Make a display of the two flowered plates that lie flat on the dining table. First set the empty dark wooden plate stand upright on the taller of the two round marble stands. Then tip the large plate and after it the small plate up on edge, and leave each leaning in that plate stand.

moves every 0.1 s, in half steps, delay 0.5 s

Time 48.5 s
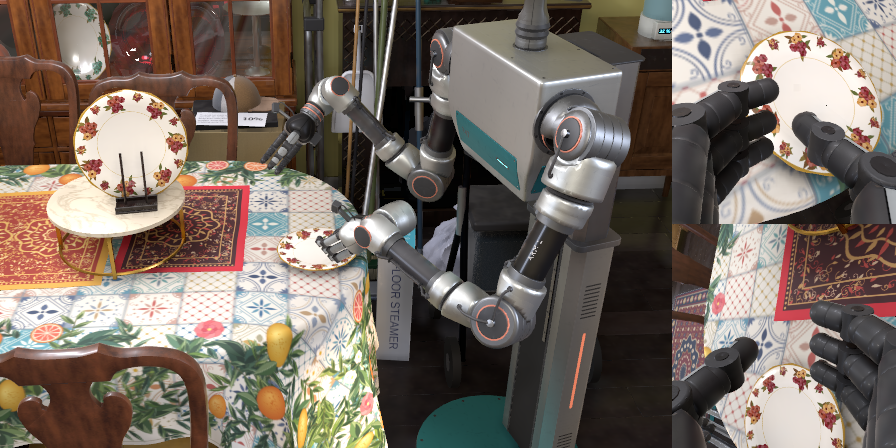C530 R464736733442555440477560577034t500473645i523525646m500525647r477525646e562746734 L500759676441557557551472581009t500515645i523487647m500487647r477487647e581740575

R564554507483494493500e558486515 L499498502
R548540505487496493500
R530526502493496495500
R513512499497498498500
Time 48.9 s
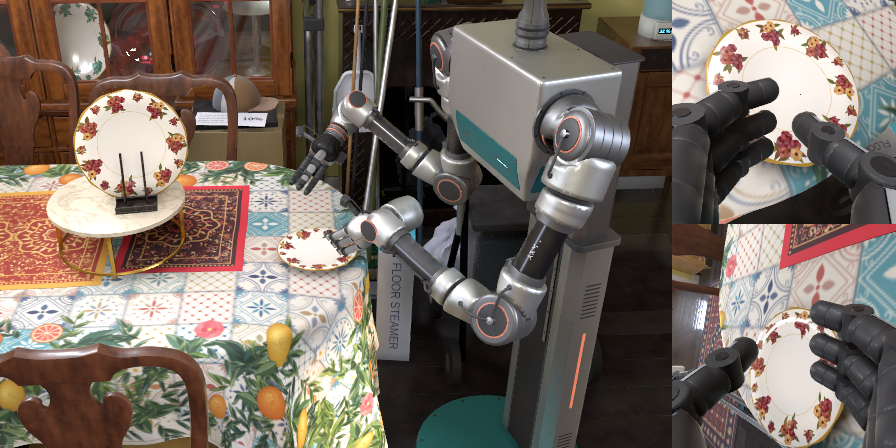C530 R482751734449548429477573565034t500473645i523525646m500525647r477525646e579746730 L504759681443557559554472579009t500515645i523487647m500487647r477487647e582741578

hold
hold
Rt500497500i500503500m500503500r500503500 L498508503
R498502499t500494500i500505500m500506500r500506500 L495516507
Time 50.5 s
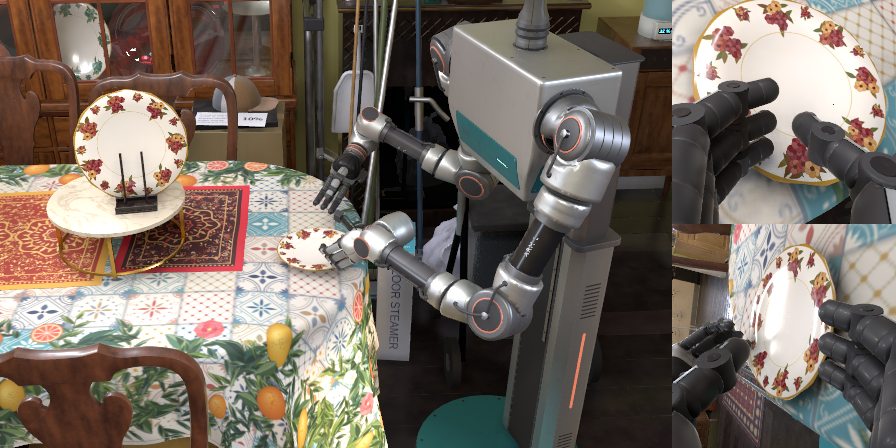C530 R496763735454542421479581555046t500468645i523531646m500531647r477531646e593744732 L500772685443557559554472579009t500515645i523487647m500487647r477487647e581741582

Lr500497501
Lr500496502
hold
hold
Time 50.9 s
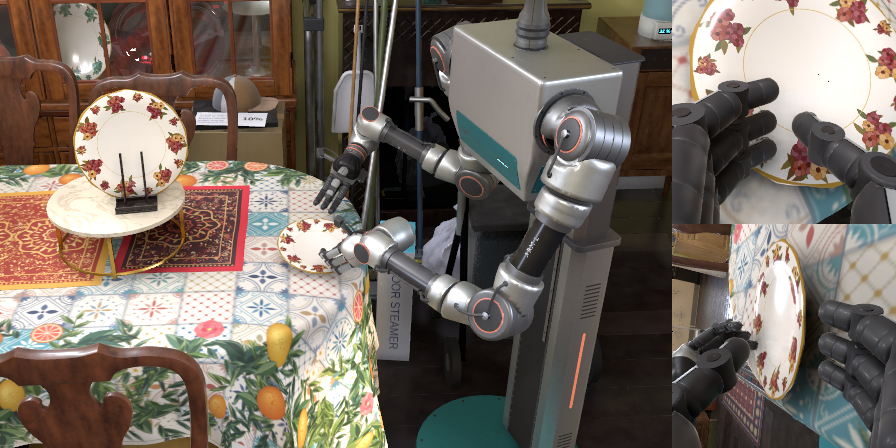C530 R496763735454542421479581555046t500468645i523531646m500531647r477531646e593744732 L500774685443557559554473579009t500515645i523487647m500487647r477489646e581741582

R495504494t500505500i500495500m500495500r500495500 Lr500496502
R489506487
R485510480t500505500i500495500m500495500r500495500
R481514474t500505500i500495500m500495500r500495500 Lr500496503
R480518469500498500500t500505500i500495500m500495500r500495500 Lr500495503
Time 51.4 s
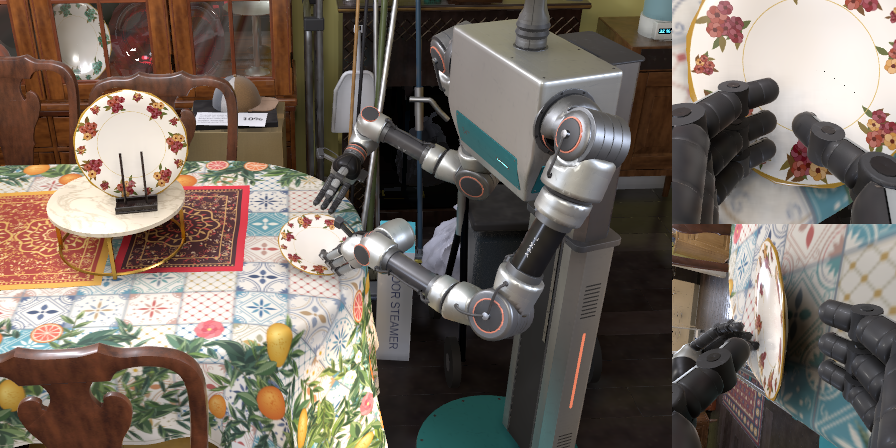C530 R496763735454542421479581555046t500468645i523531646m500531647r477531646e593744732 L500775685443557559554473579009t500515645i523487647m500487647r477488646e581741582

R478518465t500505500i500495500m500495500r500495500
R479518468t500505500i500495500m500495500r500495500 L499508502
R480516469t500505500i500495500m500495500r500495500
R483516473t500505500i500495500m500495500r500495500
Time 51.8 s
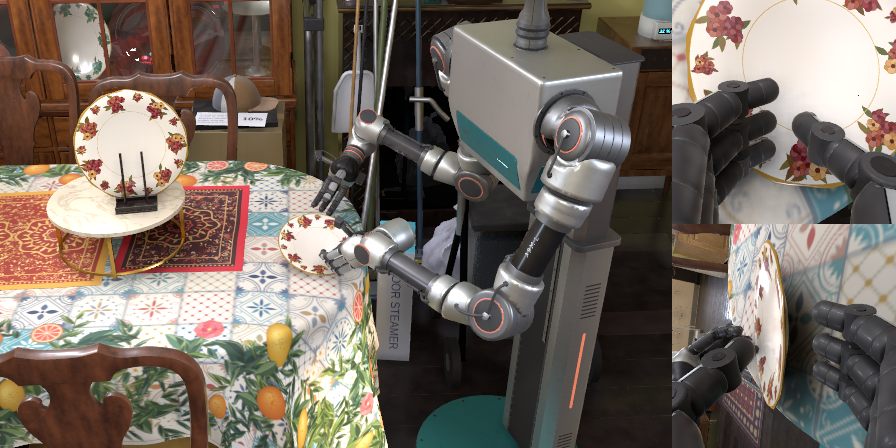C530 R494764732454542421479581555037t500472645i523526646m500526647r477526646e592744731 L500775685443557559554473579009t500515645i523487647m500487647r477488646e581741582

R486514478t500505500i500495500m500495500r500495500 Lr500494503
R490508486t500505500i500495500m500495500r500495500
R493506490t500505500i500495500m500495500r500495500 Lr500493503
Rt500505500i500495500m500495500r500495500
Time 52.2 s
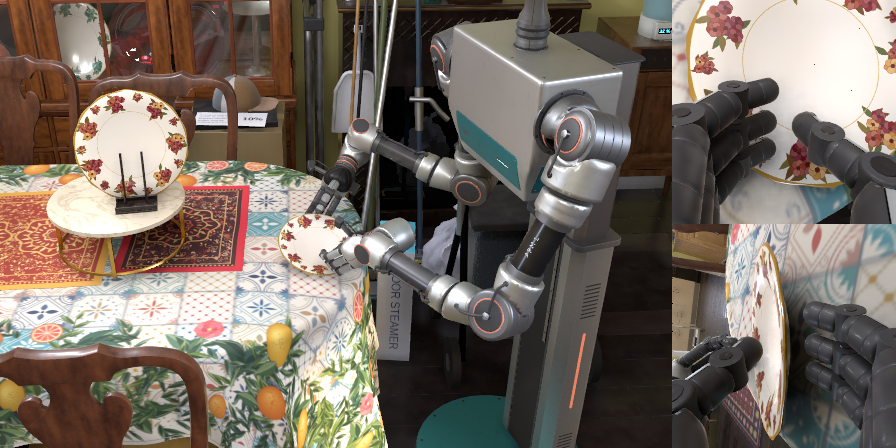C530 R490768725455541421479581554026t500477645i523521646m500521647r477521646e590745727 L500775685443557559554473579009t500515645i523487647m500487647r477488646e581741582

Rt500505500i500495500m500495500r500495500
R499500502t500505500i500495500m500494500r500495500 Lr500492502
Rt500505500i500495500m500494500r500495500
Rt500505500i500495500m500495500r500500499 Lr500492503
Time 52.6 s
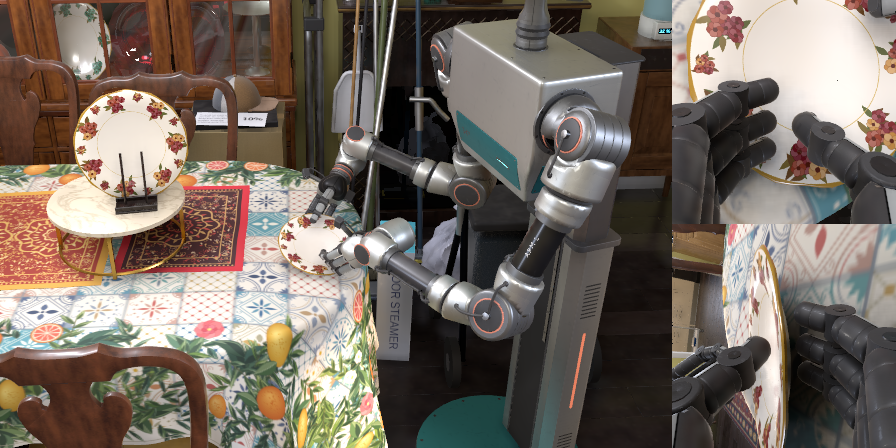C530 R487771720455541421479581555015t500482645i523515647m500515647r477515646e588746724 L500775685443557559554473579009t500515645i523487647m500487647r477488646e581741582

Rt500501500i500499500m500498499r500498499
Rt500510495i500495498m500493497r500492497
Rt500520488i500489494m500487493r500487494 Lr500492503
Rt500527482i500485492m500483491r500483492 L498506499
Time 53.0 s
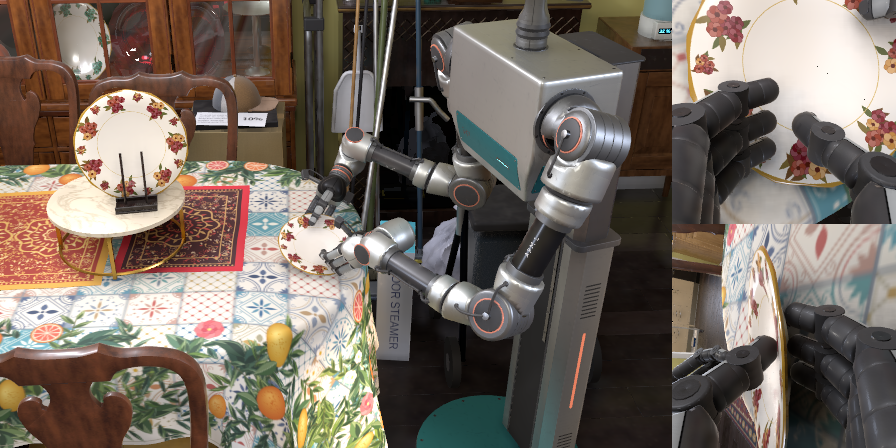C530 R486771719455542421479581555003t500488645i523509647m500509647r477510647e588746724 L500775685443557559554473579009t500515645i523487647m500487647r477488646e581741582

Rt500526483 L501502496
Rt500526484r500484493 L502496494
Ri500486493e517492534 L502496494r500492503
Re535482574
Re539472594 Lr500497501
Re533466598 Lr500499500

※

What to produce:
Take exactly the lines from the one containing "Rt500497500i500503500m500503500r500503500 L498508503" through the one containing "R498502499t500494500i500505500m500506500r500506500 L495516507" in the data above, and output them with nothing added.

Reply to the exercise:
Rt500497500i500503500m500503500r500503500 L498508503
R498502499t500494500i500505500m500506500r500506500 L495516507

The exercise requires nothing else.